Graffiti. Someone's idea of a bad joke. So would someone tell me why the name stuck? When I left, it was still just 'the bar'. I come back, nothing to show for for the trip but another dead Drake, and now it's the 'World's End Bar', Bright Lady preserve us. I should have scrubbed the painted sign off the wall with turpentine as soon as I saw it.

The World's End Bar. Definitely macabre, but maybe I shouldn't be surprised. Here in Oasis, the collective sense of humor is as black as pitch. Oh, I suppose the bar's new name is funny. Sort of like huddling here inside Franklin's shields and dreaming about reassembling the Twelve while the shifts rip the world apart is funny.

Which is to say, not at all.

So. Your friendly neighborhood Askani'son was sitting here at the bar, minding his own business and sampling this week's batch of quasi-Scotch when in walked a butcher, a baker, and a candle-stick maker. And their little dog, too.

No, I'm not kidding. Jake worked in an abbatoir before the shifts, Tania waxed rhapsodic about the half-sandwich I offered her and jumped on the chance to help in the communal kitchens, and judging by the way Wren speaks, he wandered here from some version of sixteenth-century England. I'm assuming the dog would have been lunch if they hadn't found us.

Flonqing dog. I can hear it barking outside, and the children laughing as they play with it. At last count, we have forty-six children in Oasis, and at least three more on the way. Someone asked Dom once when she and I were going to make our contribution to the gene pool. Frankly, I shudder at the thought. The world's already ending, and if Dom and I spawned, the kid would probably just wind up hurrying things alone. The Summers curse has always been a multigenerational one.

Still, there are worse sounds than the laughter of children. If I listen, and close my eyes, I can almost imagine that this is a real city, in the world that used to be.

But reality, such as it is, never goes away for long. We can never quite manage to forget that while Oasis is sane and safe and stable, the winds of chaos are still battering at the gates.

I wonder sometimes if there are other Oases out there.
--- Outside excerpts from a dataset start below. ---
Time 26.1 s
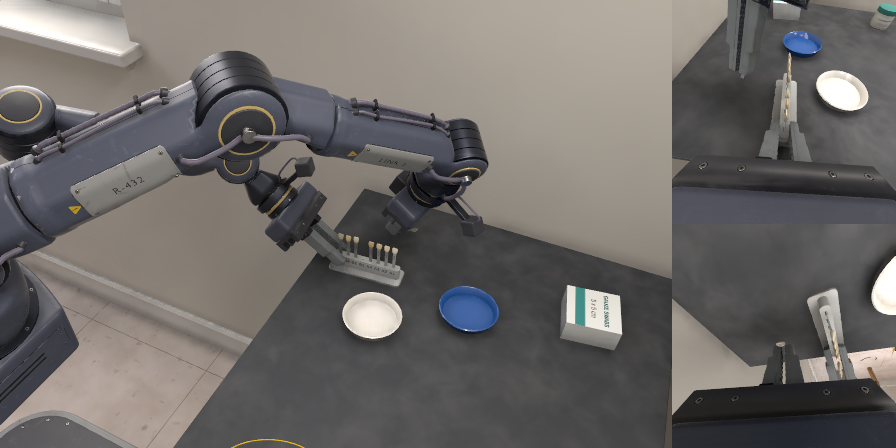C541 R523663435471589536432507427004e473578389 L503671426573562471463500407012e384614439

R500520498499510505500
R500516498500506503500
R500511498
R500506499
Surely there have to be other Franklins, boys or men with the ability to carve out similar sanctuaries from the shifts. If we could find them, maybe we could cooperate. Open up diplomatic relations, maybe? That's what countries do, and that's what we are. An island in the shift, a country of the damned--

I think I need more of the quasi-Scotch.

***

Going Into The Garden...

Sometimes I wonder why I bother to keep this journal. It's been almost a year now since I met her. She was dying when I found her, bleeding to death on velvety silver moss, a gaping hole where her abdomen had once been. My best guess is that a shift had opened right where she'd been standing and ripped her open from the inside out. A bad way to go, though I've seen worse.

I sound horribly cold, don't I? It's too easy, sometimes. Out in the shifts, you see more death than you do life. Sometimes, all that's left is the vigil. Even I accept that, despite how much I hate this world, how much I rage to change it.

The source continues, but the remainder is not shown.